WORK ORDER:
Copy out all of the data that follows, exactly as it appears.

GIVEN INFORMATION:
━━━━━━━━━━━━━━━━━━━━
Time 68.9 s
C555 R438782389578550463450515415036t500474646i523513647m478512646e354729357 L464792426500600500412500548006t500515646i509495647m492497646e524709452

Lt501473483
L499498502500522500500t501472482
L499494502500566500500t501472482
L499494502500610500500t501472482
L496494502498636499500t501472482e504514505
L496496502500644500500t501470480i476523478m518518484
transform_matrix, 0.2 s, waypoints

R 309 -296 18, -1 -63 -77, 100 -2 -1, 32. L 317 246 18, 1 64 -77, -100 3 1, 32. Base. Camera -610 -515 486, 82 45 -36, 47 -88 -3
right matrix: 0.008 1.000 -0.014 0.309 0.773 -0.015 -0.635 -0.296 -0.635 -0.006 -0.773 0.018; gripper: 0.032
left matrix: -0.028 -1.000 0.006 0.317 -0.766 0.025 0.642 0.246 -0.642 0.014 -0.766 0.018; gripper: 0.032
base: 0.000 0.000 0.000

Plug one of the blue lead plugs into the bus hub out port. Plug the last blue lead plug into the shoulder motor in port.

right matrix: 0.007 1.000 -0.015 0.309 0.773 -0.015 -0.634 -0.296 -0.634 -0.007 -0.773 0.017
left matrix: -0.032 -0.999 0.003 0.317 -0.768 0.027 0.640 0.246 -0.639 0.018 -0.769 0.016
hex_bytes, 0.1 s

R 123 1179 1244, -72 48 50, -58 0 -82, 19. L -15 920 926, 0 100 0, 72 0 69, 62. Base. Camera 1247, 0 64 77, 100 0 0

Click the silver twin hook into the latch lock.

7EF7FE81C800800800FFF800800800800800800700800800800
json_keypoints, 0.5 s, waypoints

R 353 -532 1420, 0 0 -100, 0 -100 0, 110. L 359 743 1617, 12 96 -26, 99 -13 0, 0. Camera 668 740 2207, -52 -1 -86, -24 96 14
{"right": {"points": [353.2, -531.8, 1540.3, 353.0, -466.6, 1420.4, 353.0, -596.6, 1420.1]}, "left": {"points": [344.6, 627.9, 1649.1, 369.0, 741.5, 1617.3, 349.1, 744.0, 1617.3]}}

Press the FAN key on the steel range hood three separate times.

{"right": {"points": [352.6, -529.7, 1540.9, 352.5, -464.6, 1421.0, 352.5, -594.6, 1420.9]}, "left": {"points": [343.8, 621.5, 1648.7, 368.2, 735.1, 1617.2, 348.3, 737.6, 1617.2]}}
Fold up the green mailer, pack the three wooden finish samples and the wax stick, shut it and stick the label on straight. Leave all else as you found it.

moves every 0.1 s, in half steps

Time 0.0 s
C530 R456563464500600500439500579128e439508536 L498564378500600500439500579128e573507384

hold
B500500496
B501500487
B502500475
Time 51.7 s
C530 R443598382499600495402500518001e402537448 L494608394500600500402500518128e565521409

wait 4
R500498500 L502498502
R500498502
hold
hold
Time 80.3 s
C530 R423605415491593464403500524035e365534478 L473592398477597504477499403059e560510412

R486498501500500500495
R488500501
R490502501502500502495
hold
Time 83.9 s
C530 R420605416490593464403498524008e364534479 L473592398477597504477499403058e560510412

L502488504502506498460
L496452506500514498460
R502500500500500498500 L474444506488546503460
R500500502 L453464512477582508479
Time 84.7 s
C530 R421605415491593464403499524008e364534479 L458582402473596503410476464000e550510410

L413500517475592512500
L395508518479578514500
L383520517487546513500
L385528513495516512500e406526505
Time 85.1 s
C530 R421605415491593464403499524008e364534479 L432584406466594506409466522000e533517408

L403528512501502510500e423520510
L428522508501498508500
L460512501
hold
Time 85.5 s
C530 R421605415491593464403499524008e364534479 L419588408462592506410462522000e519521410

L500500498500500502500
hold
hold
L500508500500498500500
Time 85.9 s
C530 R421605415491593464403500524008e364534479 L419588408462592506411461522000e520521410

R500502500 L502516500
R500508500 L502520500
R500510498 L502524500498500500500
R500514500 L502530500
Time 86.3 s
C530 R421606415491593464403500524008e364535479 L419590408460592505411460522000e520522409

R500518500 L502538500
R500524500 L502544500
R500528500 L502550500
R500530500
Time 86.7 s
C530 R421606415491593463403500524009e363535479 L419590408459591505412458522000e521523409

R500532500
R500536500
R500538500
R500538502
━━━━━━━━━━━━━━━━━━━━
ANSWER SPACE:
Time 68.9 s
C555 R438782389578550463450515415036t500474646i523513647m478512646e354729357 L464792426500600500412500548006t500515646i509495647m492497646e524709452

Lt501473483
L499498502500522500500t501472482
L499494502500566500500t501472482
L499494502500610500500t501472482
L496494502498636499500t501472482e504514505
L496496502500644500500t501470480i476523478m518518484
transform_matrix, 0.2 s, waypoints

R 309 -296 18, -1 -63 -77, 100 -2 -1, 32. L 317 246 18, 1 64 -77, -100 3 1, 32. Base. Camera -610 -515 486, 82 45 -36, 47 -88 -3
right matrix: 0.008 1.000 -0.014 0.309 0.773 -0.015 -0.635 -0.296 -0.635 -0.006 -0.773 0.018; gripper: 0.032
left matrix: -0.028 -1.000 0.006 0.317 -0.766 0.025 0.642 0.246 -0.642 0.014 -0.766 0.018; gripper: 0.032
base: 0.000 0.000 0.000

Plug one of the blue lead plugs into the bus hub out port. Plug the last blue lead plug into the shoulder motor in port.

right matrix: 0.007 1.000 -0.015 0.309 0.773 -0.015 -0.634 -0.296 -0.634 -0.007 -0.773 0.017
left matrix: -0.032 -0.999 0.003 0.317 -0.768 0.027 0.640 0.246 -0.639 0.018 -0.769 0.016
hex_bytes, 0.1 s

R 123 1179 1244, -72 48 50, -58 0 -82, 19. L -15 920 926, 0 100 0, 72 0 69, 62. Base. Camera 1247, 0 64 77, 100 0 0

Click the silver twin hook into the latch lock.

7EF7FE81C800800800FFF800800800800800800700800800800
json_keypoints, 0.5 s, waypoints

R 353 -532 1420, 0 0 -100, 0 -100 0, 110. L 359 743 1617, 12 96 -26, 99 -13 0, 0. Camera 668 740 2207, -52 -1 -86, -24 96 14
{"right": {"points": [353.2, -531.8, 1540.3, 353.0, -466.6, 1420.4, 353.0, -596.6, 1420.1]}, "left": {"points": [344.6, 627.9, 1649.1, 369.0, 741.5, 1617.3, 349.1, 744.0, 1617.3]}}

Press the FAN key on the steel range hood three separate times.

{"right": {"points": [352.6, -529.7, 1540.9, 352.5, -464.6, 1421.0, 352.5, -594.6, 1420.9]}, "left": {"points": [343.8, 621.5, 1648.7, 368.2, 735.1, 1617.2, 348.3, 737.6, 1617.2]}}
Fold up the green mailer, pack the three wooden finish samples and the wax stick, shut it and stick the label on straight. Leave all else as you found it.

moves every 0.1 s, in half steps

Time 0.0 s
C530 R456563464500600500439500579128e439508536 L498564378500600500439500579128e573507384

hold
B500500496
B501500487
B502500475
Time 51.7 s
C530 R443598382499600495402500518001e402537448 L494608394500600500402500518128e565521409

wait 4
R500498500 L502498502
R500498502
hold
hold
Time 80.3 s
C530 R423605415491593464403500524035e365534478 L473592398477597504477499403059e560510412

R486498501500500500495
R488500501
R490502501502500502495
hold
Time 83.9 s
C530 R420605416490593464403498524008e364534479 L473592398477597504477499403058e560510412

L502488504502506498460
L496452506500514498460
R502500500500500498500 L474444506488546503460
R500500502 L453464512477582508479
Time 84.7 s
C530 R421605415491593464403499524008e364534479 L458582402473596503410476464000e550510410

L413500517475592512500
L395508518479578514500
L383520517487546513500
L385528513495516512500e406526505
Time 85.1 s
C530 R421605415491593464403499524008e364534479 L432584406466594506409466522000e533517408

L403528512501502510500e423520510
L428522508501498508500
L460512501
hold
Time 85.5 s
C530 R421605415491593464403499524008e364534479 L419588408462592506410462522000e519521410

L500500498500500502500
hold
hold
L500508500500498500500
Time 85.9 s
C530 R421605415491593464403500524008e364534479 L419588408462592506411461522000e520521410

R500502500 L502516500
R500508500 L502520500
R500510498 L502524500498500500500
R500514500 L502530500
Time 86.3 s
C530 R421606415491593464403500524008e364535479 L419590408460592505411460522000e520522409

R500518500 L502538500
R500524500 L502544500
R500528500 L502550500
R500530500
Time 86.7 s
C530 R421606415491593463403500524009e363535479 L419590408459591505412458522000e521523409

R500532500
R500536500
R500538500
R500538502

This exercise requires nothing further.